Galaxy is a scientific workflow, data integration, and data and analysis persistence and publishing platform that aims to make computational biology accessible to research scientists that do not have computer programming or systems administration experience. Although it was initially developed for genomics research, it is largely domain agnostic and is now used as a general bioinformatics workflow management system. it is also a data integration platform for biological data. It supports data uploads from the user's computer, by URL, and directly from many online resources (such as the UCSC Genome Browser, BioMart and InterMine). Galaxy supports a range of widely used biological data formats, and translation between those formats. Galaxy provides a web interface to many text manipulation utilities, enabling researchers to do their own custom reformatting and manipulation without having to do any programming. Basically, the Galaxy interface is separated into 3 parts. The tool list on the left, the viewing pane in the middle and the analysis and data history on the right. We will be looking at all 3 parts in this tutorial.
Galaxy aims to give biomedical researchers access to computational biology without also requiring them to understand computer programming.Galaxy does this by stressing a simple user interface. over the ability to build complex workflows. This design choice makes it relatively easy to build typical analyses, but more difficult to build complex workflows that include, for example, looping constructs.

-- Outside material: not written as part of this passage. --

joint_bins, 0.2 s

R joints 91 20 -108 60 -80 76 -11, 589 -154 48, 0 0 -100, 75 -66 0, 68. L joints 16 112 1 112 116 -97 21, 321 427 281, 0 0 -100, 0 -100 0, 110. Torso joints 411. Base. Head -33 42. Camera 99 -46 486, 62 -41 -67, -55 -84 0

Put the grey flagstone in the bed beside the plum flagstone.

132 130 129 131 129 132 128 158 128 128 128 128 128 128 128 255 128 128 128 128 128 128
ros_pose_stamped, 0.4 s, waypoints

When scientific results are published the publications should include enough information that others can repeat the experiment and get the same results. There have been many recent efforts to extend this goal from the bench (the "wet lab") to computational experiments (the "dry lab") as well. This has proved to be a more difficult task than initially expected. Galaxy supports reproducibility by capturing sufficient information about every step in a computational analysis, so that the analysis can be repeated, exactly, at any point in the future. This includes keeping track of all input, intermediate, and final datasets, as well as the parameters provided to, and the order of each step of the analysis.

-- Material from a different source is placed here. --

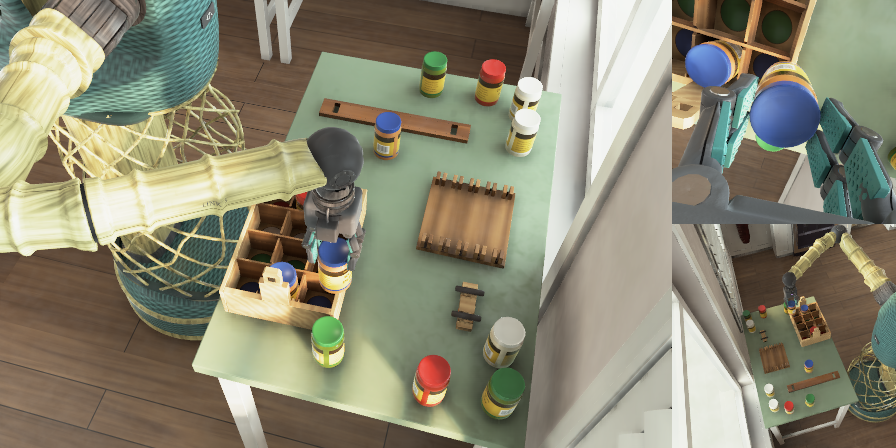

Galaxy supports transparency in scientific research by enabling researchers to share any of their Galaxy Objects either publicly, or with specific individuals. Shared items can be examined in detail, rerun at will and copied and modified to test hypotheses.
Galaxy objects are anything that can be saved, persisted, and shared in Galaxy:
Histories are computational analyses (recipes) run with specified input datasets, computational steps and parameters. Histories include all intermediate and output datasets as well.

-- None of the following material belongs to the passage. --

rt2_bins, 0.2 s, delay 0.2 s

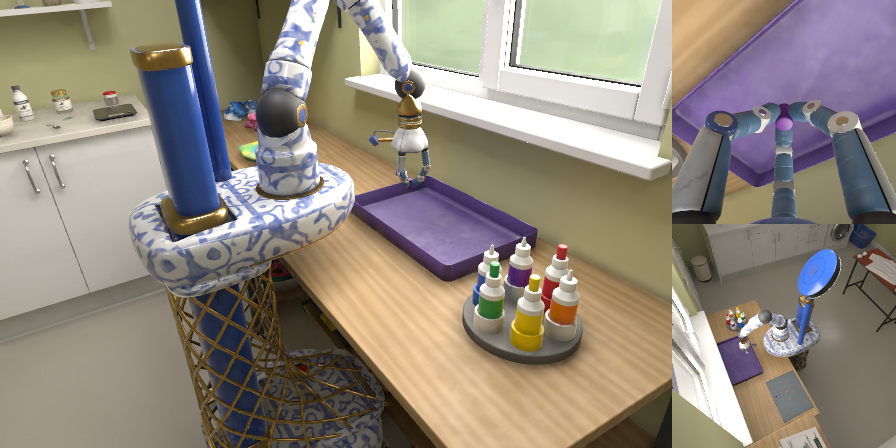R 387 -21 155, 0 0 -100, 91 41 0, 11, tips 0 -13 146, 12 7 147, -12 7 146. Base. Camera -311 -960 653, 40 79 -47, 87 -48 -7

Workflows are computational analyses that specify all the steps (and parameters) in the analysis, but none of the data. Workflows are used to run the same analysis against multiple sets of input data.
Datasets includes any input, intermediate, or output dataset, used or produced in an analysis.
Histories, workflows and datasets can include user-provided annotation. Galaxy Pages enables the creation of a virtual paper that describes the how and why of the overall experiment. Tight integration of Pages with Histories, Workflows, and Datasets supports this goal.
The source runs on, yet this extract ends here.